Third, second, first, this is a casino. We're seeing why we need real investment in real stuff. Rail, electrical grids, schools, climate change mitigation, infrastructure. That will produce real value, savings, improvement in capacity, a livable planet. What about bonds to retrofit buildings with efficient heating a cooling? Pays off in seven years in energy savings. Use an eighth year to pay the interest. You'd have retirees lining up around the block. I can't keep the disgust down when I hear we need the Keystone pipeline for jobs. We need to build environmentally questionable infrastructure for a doomed technology for jobs? But we don't need half a million construction workers, materials suppliers, engineers and technicians to fit us out for the real future?

Sorry. That's not today. Today is JP Morgan. Too much money. Looking for risk, not value. Thank you, Ben Bernanke. Finding it in the demise of the Eurozone.

It's not even a bet. Or at least it's not even a question. The madness of austerity in order to pay off the banks for their previous bad bets is not going to work. It has never worked. The IMF has imposed the Washington Consensus across the globe. Where is the example of success? You can't shrink your way to growth. You can't kill the host or the parasite will die too.

I listen to a lot of Bloomberg. That's where I lifted today's audio. Every other economist is talking about how Europe needs to take the pain. These guys are from the banks, and they're getting desperate. Europe needs to take the pain because the banks are so shaky, they can't take even a token write-down.

But how can you tell the Greeks, whose standard of living is cut in half and its debt problems actually growing that austerity works? They've watched it on the ground for three years. Or the Spanish. Or the Irish.

I'd better get the book out soon or the last chapter on Euro breakup won't be a forecast.

But lastly, the Fed's zero interest under Ben Bernanke is working just about as well as its one percent interest under Alan Greenspan.

Now, here, from AEI. Maybe I should have kept that attribution for the punch line. Here, from the well-endowed Right Wing think tank, the American Enterprise Institute, John Makin.


Wow. AEI. Who would have thunk.

Now, a couple of pieces on JP Morgan and its blunder, beginning with investor Vince Farrell and continuing with analyst Charles Peabody, one of the best banking analysts. We featured him back in 2007 excerpts from a National Economists Club lunch. He is still calling it as he sees it.

Finally, we have some Chris Whalen from before the blunder to get the general outlook for banks absent the potential from this blunder. Whalen actually has a lot more to say than this, but its in Street jargon.


Wow. These guys are not Occupy Wall Street. They ARE the Street.

If I hear any more about exogenous shocks, I'm going to plant a black swan in Ben Bernanke's bed.

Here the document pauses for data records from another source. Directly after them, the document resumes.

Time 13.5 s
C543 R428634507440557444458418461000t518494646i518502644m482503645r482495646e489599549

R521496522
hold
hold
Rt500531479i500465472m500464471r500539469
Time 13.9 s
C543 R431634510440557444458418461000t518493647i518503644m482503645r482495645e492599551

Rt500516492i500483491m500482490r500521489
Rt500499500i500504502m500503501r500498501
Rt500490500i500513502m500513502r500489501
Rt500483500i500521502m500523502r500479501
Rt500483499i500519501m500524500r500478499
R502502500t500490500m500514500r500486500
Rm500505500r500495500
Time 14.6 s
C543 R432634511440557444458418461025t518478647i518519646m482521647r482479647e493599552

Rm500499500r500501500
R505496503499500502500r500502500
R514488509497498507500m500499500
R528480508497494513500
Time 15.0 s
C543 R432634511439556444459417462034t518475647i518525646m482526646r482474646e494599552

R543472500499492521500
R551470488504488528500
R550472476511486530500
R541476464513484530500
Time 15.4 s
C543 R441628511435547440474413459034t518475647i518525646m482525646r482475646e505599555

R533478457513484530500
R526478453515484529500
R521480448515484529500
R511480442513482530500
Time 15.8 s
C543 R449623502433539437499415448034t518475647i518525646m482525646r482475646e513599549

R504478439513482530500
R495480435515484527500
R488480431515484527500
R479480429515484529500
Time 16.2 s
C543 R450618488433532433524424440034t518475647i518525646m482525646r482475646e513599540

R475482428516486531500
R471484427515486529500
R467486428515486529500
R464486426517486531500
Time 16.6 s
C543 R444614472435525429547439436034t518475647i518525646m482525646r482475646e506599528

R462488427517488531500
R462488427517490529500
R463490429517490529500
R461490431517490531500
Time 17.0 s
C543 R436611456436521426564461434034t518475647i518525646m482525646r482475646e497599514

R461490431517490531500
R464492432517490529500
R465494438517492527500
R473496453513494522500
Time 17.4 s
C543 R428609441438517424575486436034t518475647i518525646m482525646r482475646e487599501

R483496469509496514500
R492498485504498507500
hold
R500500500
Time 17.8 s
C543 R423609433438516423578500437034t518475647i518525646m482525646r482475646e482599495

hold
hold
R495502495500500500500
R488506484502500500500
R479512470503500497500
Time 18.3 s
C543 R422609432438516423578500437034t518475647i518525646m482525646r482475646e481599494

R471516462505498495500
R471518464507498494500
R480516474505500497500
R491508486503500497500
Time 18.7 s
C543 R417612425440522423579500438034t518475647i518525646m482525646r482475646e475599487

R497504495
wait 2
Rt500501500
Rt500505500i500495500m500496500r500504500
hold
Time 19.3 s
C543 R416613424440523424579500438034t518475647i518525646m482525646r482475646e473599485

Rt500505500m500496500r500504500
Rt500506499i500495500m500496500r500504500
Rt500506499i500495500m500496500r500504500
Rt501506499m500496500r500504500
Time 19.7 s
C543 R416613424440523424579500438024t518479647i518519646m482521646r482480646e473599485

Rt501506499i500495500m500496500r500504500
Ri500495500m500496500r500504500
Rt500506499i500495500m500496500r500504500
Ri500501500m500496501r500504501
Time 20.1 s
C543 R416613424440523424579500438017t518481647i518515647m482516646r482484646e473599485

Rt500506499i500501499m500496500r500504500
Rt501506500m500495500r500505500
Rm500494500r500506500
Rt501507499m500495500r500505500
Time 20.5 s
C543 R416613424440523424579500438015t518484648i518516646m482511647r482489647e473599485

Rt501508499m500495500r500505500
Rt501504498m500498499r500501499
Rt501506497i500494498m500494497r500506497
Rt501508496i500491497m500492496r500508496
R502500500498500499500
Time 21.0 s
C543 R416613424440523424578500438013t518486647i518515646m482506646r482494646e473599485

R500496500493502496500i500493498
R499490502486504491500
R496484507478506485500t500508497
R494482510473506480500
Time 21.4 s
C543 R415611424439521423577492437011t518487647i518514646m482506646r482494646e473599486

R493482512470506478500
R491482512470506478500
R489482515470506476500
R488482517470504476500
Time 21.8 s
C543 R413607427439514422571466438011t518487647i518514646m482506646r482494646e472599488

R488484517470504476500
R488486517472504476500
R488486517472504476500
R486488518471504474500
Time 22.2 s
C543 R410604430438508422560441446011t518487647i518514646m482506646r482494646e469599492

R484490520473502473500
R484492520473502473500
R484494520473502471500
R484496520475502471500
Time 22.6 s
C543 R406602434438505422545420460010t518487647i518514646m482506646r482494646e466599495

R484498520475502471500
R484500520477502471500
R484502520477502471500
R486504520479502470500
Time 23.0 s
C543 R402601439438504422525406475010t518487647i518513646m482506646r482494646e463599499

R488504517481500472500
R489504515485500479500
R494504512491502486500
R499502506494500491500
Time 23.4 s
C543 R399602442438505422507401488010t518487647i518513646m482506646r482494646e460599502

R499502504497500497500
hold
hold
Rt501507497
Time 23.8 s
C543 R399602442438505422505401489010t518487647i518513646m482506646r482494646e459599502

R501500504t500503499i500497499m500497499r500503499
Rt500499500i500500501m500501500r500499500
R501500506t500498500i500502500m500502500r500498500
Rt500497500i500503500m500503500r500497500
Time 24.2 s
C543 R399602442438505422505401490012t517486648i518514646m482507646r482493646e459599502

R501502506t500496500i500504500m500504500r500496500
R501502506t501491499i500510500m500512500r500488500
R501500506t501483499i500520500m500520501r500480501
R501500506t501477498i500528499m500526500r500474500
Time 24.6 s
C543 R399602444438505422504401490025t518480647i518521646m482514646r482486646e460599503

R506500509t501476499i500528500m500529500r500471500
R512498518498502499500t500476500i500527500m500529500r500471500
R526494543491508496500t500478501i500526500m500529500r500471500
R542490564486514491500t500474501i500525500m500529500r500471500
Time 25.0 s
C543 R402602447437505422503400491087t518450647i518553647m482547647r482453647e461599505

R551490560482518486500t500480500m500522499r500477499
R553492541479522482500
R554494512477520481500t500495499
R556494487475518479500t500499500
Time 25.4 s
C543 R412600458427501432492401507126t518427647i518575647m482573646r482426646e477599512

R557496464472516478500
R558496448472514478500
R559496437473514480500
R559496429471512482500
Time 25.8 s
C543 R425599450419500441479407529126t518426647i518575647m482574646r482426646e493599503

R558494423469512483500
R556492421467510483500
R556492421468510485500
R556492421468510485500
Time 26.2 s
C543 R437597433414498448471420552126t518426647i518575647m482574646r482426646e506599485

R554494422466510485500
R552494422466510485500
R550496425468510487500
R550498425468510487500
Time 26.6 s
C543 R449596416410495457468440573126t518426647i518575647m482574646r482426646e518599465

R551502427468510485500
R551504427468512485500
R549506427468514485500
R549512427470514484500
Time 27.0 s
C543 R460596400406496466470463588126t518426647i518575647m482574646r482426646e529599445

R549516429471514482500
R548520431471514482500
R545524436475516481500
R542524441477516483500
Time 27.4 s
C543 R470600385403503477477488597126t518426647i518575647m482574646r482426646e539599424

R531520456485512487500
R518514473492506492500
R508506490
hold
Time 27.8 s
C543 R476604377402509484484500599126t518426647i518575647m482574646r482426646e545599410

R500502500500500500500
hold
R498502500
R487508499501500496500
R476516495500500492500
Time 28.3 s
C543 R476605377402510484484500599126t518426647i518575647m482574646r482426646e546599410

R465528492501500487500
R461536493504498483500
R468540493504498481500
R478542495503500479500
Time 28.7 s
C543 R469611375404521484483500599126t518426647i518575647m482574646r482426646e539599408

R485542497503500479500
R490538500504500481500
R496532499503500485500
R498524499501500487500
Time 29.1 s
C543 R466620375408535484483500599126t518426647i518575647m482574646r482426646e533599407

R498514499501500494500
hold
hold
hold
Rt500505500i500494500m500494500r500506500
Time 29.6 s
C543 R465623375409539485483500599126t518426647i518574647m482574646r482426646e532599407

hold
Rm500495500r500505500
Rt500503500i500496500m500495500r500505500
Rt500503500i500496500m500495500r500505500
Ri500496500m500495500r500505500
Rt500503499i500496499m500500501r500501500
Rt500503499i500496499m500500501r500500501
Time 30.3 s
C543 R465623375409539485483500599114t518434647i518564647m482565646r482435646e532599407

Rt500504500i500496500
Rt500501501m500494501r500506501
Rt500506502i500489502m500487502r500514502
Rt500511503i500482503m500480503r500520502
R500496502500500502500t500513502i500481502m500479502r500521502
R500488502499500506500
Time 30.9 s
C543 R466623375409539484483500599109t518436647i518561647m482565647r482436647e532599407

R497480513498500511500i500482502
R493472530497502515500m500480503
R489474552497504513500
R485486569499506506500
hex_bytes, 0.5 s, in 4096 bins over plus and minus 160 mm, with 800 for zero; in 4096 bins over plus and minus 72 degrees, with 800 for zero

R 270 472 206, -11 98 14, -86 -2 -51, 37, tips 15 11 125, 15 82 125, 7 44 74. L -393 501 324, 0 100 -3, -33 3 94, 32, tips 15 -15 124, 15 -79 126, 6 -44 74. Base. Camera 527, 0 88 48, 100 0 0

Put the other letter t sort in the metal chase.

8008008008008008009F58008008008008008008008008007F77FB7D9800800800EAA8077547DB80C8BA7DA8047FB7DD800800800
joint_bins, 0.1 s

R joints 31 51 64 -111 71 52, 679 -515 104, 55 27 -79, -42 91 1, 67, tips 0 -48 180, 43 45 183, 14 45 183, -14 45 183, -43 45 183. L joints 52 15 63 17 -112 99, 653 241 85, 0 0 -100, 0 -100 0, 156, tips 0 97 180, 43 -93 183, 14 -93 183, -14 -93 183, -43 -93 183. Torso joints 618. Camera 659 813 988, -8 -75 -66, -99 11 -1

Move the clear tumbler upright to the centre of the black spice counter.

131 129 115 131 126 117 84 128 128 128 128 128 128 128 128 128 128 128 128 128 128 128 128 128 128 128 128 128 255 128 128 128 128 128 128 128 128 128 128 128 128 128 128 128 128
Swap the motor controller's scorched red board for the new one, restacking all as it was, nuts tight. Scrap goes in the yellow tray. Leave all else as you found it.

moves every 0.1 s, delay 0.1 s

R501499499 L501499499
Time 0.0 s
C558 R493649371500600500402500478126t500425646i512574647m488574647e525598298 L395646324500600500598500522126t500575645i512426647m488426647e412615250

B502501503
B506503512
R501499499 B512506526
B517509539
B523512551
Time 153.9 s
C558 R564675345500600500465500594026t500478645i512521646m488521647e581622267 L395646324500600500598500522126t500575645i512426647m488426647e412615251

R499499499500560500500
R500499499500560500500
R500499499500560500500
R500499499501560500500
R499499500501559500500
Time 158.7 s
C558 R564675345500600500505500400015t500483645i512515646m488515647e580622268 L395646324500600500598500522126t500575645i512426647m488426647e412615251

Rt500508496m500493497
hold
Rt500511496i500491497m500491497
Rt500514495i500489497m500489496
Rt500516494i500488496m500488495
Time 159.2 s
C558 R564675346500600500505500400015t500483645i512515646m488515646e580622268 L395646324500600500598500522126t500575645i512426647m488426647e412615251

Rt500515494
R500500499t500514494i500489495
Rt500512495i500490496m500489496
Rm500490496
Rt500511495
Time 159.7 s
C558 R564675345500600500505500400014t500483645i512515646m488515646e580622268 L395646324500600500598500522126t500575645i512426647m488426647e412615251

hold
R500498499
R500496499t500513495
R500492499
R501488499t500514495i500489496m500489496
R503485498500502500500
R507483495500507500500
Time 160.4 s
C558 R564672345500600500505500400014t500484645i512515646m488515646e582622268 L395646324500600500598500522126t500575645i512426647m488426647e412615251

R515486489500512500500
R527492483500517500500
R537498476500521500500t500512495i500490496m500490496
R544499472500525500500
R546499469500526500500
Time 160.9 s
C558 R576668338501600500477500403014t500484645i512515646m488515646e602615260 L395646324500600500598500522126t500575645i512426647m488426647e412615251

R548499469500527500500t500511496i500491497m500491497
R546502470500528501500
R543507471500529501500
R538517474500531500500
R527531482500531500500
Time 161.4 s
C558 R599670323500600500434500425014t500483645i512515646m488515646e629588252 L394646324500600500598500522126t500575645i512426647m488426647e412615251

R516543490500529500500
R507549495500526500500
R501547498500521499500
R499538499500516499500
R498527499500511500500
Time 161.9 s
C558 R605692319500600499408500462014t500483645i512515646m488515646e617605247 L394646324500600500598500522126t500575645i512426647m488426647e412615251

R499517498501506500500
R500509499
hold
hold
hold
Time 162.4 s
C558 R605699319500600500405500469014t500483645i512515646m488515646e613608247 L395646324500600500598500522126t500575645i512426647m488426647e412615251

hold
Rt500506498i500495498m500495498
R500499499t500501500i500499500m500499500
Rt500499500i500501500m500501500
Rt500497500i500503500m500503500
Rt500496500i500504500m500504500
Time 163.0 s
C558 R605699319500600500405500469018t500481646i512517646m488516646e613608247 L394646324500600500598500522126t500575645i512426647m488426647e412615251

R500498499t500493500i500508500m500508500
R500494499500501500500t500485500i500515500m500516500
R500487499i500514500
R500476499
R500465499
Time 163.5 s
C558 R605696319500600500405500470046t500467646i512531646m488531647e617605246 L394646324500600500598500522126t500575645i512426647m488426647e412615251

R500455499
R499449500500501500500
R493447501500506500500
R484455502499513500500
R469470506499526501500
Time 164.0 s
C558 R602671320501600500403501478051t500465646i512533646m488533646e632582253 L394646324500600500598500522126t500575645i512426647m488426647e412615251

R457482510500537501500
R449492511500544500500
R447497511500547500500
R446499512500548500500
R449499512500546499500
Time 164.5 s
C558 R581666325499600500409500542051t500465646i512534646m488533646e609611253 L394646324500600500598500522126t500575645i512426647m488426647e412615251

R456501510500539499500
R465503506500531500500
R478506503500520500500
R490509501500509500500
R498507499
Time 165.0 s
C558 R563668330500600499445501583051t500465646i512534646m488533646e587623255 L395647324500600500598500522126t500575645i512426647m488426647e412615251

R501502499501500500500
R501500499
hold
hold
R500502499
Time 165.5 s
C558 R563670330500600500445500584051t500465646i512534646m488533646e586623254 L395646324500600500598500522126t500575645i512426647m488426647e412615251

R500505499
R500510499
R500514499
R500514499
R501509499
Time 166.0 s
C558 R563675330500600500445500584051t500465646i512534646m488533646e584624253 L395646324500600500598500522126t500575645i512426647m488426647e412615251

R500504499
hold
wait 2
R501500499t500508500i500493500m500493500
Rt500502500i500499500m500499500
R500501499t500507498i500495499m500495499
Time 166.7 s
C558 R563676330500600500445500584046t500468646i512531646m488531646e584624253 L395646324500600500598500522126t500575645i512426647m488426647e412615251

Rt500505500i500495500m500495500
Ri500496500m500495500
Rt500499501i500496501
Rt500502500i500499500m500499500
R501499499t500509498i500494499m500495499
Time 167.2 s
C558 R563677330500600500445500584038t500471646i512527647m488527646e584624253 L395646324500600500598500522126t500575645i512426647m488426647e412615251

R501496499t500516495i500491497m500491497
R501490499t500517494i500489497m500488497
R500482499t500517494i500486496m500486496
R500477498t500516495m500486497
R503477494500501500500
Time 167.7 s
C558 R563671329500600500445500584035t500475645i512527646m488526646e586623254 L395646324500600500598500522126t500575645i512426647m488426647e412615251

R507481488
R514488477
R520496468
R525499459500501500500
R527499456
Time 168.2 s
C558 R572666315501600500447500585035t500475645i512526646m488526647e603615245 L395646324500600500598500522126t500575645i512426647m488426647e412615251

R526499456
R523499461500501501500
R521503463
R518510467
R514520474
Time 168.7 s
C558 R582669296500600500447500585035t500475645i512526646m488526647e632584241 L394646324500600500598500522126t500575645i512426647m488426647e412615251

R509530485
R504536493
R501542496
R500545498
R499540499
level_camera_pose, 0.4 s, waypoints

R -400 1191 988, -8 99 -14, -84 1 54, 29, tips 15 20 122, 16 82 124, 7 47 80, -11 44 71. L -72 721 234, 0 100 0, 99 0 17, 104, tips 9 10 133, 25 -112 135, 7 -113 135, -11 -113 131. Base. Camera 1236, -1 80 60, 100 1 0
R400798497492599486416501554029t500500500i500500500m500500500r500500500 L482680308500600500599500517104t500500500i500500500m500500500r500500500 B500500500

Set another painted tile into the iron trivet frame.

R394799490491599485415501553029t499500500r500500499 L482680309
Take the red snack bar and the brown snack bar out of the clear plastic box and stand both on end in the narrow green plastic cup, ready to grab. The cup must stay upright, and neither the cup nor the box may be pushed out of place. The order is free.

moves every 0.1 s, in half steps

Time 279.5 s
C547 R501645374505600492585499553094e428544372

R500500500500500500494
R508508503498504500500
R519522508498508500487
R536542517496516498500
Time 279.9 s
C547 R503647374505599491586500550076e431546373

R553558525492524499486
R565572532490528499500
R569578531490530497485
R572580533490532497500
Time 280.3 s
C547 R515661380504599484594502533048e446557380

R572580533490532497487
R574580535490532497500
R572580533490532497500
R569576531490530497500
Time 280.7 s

With the size of the too big to fails, the incentives to risk, the absense of control of markets, the fevered feeding of cheap chips into the casino, and the insistence on austerity rather than investment, How could anything ELSE happen? These aren't shocks coming from outside the system. They are the impact of the rocks we've been steering toward. This is the inevitable consequence of bad economics for the benefit of the powerful. This is no accident. It is incompetence.